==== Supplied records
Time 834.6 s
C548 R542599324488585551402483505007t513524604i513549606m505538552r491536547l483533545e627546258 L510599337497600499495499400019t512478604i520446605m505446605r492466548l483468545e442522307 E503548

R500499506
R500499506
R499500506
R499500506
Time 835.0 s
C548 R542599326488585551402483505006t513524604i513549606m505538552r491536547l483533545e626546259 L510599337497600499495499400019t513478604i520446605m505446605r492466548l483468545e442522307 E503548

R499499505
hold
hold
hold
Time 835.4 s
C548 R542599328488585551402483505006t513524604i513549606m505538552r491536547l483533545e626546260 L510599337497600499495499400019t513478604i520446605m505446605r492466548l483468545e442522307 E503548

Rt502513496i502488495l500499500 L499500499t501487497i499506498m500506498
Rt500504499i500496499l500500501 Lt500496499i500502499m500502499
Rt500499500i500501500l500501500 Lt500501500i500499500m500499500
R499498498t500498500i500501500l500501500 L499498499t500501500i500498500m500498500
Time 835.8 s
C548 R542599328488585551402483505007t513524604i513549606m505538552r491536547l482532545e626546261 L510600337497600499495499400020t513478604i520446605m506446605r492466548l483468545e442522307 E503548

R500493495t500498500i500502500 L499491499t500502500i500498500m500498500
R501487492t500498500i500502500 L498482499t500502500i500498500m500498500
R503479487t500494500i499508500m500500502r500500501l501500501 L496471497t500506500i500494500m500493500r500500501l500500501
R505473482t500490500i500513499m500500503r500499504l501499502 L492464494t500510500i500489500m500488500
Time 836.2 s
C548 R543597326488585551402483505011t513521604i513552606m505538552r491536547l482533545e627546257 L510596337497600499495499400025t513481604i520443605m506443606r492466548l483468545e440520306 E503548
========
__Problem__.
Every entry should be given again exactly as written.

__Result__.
Time 834.6 s
C548 R542599324488585551402483505007t513524604i513549606m505538552r491536547l483533545e627546258 L510599337497600499495499400019t512478604i520446605m505446605r492466548l483468545e442522307 E503548

R500499506
R500499506
R499500506
R499500506
Time 835.0 s
C548 R542599326488585551402483505006t513524604i513549606m505538552r491536547l483533545e626546259 L510599337497600499495499400019t513478604i520446605m505446605r492466548l483468545e442522307 E503548

R499499505
hold
hold
hold
Time 835.4 s
C548 R542599328488585551402483505006t513524604i513549606m505538552r491536547l483533545e626546260 L510599337497600499495499400019t513478604i520446605m505446605r492466548l483468545e442522307 E503548

Rt502513496i502488495l500499500 L499500499t501487497i499506498m500506498
Rt500504499i500496499l500500501 Lt500496499i500502499m500502499
Rt500499500i500501500l500501500 Lt500501500i500499500m500499500
R499498498t500498500i500501500l500501500 L499498499t500501500i500498500m500498500
Time 835.8 s
C548 R542599328488585551402483505007t513524604i513549606m505538552r491536547l482532545e626546261 L510600337497600499495499400020t513478604i520446605m506446605r492466548l483468545e442522307 E503548

R500493495t500498500i500502500 L499491499t500502500i500498500m500498500
R501487492t500498500i500502500 L498482499t500502500i500498500m500498500
R503479487t500494500i499508500m500500502r500500501l501500501 L496471497t500506500i500494500m500493500r500500501l500500501
R505473482t500490500i500513499m500500503r500499504l501499502 L492464494t500510500i500489500m500488500
Time 836.2 s
C548 R543597326488585551402483505011t513521604i513552606m505538552r491536547l482533545e627546257 L510596337497600499495499400025t513481604i520443605m506443606r492466548l483468545e440520306 E503548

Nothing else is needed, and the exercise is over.